Grande merito del film spetta al protagonista, al giovane e sensazionale Adam Alì nonché al direttore della fotografia Jacopo Maria Caramella che accede a tutte le inquadrature possibili e immaginabili per seguire le avventure di Kamal, ché il film – nella sua esplosiva e politicissima drammaticità – è in fondo un mirabolante film d’avventura, in cui il protagonista deve trovare il modo di sfuggire al nemico (priorità numero uno), deve trovare da mangiare, deve trovare da bere, deve lavarsi, deve e vuole riuscire ad essere compassionevole nei confronti di chi ha avuto meno fortuna di lui, chiudendo gli occhi a un fuggiasco morto e dando vita a quanto di meno lontano da una tradizionale sepoltura con tanto di invocazione di Allah. E – la cosa più drammatica di tutte – per sopravvivere deve anche uccidere.

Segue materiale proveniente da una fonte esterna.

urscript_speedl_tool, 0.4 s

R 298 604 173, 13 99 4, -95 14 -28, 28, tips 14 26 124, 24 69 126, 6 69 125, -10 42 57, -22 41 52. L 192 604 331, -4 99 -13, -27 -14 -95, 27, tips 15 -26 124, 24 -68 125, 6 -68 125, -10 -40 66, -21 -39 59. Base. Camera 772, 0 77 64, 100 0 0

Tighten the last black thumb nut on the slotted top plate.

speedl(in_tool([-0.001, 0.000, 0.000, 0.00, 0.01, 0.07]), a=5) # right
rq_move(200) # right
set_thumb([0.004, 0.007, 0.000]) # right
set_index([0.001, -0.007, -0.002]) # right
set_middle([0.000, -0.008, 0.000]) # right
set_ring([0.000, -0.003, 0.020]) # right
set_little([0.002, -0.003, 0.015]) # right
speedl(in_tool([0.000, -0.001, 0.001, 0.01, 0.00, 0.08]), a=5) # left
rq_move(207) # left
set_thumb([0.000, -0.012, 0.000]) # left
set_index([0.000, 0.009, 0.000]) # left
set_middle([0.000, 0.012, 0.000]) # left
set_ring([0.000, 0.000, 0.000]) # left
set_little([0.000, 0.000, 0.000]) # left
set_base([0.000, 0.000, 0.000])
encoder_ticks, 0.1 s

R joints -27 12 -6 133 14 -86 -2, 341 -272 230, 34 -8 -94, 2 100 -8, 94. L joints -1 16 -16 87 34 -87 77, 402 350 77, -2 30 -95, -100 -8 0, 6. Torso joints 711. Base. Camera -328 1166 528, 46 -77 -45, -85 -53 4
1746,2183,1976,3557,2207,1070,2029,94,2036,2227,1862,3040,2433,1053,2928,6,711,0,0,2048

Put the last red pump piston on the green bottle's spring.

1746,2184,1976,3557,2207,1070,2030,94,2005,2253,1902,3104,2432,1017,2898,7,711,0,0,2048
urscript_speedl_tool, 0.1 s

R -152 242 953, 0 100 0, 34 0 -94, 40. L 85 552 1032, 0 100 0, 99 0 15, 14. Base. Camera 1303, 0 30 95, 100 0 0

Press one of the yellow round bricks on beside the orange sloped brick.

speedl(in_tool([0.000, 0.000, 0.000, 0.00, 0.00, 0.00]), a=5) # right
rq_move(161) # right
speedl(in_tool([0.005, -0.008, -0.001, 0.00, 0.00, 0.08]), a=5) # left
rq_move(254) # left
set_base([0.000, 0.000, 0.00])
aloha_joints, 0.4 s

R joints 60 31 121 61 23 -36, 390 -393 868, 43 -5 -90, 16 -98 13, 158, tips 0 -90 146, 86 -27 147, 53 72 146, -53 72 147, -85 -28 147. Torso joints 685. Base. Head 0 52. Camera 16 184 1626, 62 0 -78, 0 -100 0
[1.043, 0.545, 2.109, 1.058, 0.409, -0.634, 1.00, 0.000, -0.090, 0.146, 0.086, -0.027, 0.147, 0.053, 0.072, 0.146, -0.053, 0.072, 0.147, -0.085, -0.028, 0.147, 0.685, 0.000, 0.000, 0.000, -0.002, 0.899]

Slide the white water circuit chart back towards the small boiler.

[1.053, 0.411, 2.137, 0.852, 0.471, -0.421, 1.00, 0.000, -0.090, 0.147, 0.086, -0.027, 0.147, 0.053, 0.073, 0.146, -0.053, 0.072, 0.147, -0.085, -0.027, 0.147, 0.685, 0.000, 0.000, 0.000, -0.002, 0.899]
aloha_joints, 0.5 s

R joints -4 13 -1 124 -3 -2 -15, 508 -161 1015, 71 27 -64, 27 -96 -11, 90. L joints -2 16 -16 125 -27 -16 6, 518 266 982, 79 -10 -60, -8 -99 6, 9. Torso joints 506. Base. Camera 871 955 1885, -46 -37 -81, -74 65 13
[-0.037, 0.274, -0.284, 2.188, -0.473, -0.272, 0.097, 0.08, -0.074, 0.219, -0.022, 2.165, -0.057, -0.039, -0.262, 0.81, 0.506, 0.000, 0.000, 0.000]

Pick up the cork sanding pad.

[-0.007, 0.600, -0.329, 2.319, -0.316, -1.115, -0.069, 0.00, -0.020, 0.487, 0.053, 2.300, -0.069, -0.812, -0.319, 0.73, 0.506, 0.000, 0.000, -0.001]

Parlando pochissimo Kamal alias Adam Alì accentua i tratti espressivi che finiscono quasi per farne un attore da cinema muto. Il film non è girato, si poteva immaginarlo, nelle location originarie, ma in una zona boschiva e montuosa denominata l’Alpe della Luna che si trova al confine fra tre regioni: la Toscana, l’Umbria e le Marche che, a detta di Rashid, presenta anche la stessa flora della zona in cui la vicenda sarebbe ambientata.
Sarebbe interessante studiare sul piano storico-cinematografico la tradizione dei film (almeno dei lungometraggi) che recano nel titolo la parola Europa, a partire da Roberto Rossellini, e passando attraverso Agnieszka Holland oppure Lars von Trier. Certamente da un paio di decenni a questa parte la parola “Europa” è diventata, ciò che non era in passato, un entità mitica o se vogliamo un’utopia, come cent’anni e più fa era l’America. Di questa valenza utopica nel film di Rashid, che uscirà nelle sale distribuito da I Wonder, si vede poco, forse soltanto la mano che sfiora l’acqua del lago, pochi secondi prima della fine.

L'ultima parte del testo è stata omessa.